This example code can be easily modified, e.g., to test different queries or change parameter values.

## Background: Elastic Sensitivity

Elastic sensitivity is an approach for efficiently approximating the local sensitivity of a query, which can be used to
enforce differential privacy for the query. The approach requires only a static analysis of the query and therefore
imposes minimal performance overhead. Importantly, it does not require any changes to the database.
Details of the approach are available in [this paper](https://arxiv.org/abs/1706.09479).

Elastic sensitivity can be used to determine the scale of random noise necessary to make the results of a query
differentially private.
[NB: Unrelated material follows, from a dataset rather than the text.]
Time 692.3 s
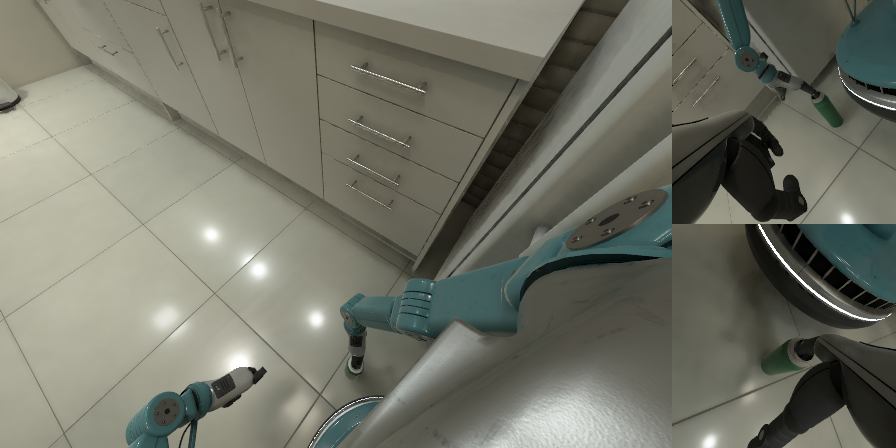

For a given output column of a query with elastic sensitivity *s*, to achieve
differential privacy for that column it suffices to *smooth* *s* according to the smooth sensitivity approach to obtain
*S*, then add random noise drawn from the Laplace distribution, scaled to *(S/epsilon)* and centered at 0, to the true
result of the query. The smoothing can be accomplished using the smooth sensitivity approach introduced by [Nissim et al](http://www.cse.psu.edu/~ads22/pubs/NRS07/NRS07-full-draft-v1.pdf).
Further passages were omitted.